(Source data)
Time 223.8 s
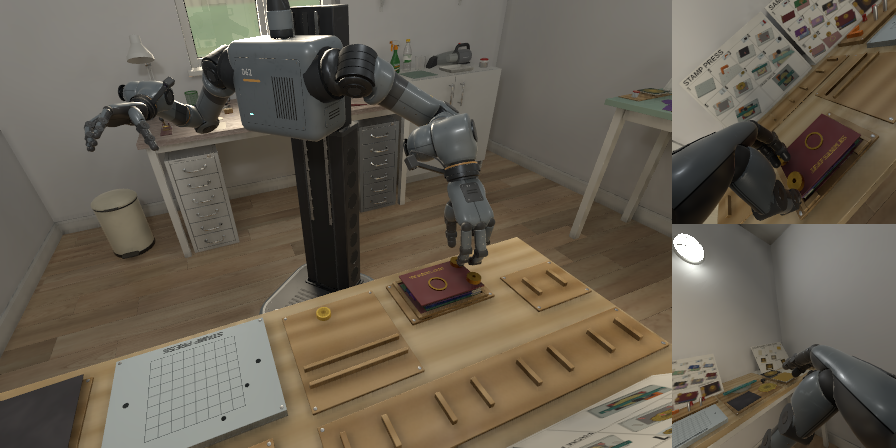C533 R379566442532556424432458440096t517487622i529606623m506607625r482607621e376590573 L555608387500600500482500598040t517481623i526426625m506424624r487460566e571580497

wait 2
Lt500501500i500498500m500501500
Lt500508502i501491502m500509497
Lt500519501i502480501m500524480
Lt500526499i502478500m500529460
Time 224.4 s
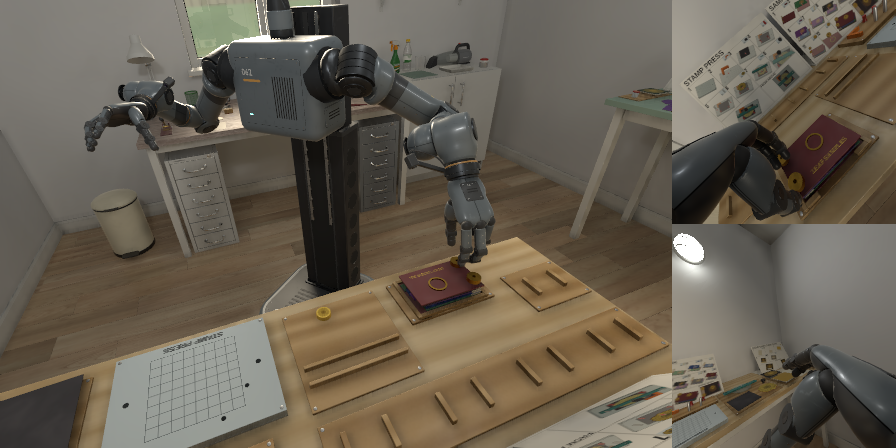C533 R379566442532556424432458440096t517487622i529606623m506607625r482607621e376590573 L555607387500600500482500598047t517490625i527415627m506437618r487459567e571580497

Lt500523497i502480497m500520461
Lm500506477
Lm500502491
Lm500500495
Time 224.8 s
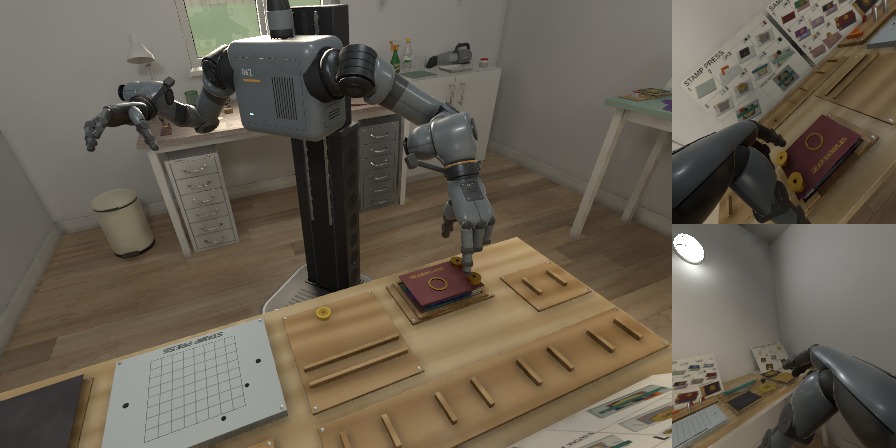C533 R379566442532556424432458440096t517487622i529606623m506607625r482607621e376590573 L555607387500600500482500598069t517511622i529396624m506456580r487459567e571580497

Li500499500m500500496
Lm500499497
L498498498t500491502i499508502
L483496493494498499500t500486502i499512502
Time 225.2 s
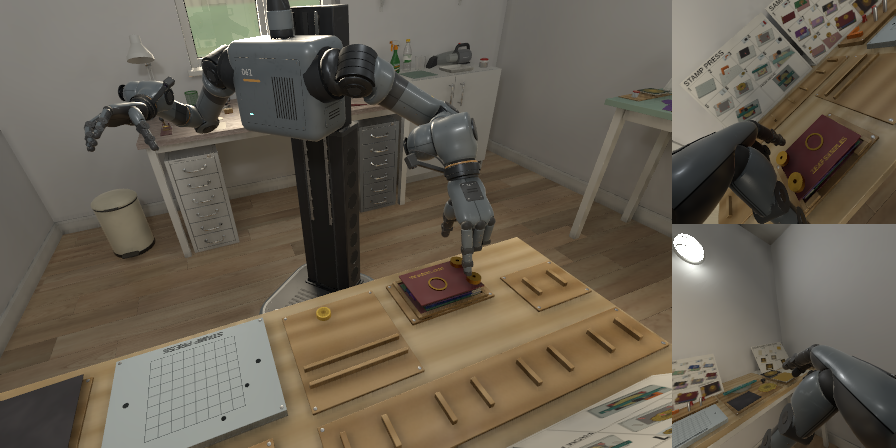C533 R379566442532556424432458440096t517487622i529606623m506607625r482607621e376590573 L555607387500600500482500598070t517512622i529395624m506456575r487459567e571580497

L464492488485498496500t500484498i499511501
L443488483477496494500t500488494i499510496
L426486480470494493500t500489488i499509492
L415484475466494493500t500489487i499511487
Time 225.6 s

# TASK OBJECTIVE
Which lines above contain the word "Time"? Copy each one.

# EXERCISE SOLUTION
Time 223.8 s
Time 224.4 s
Time 224.8 s
Time 225.2 s
Time 225.6 s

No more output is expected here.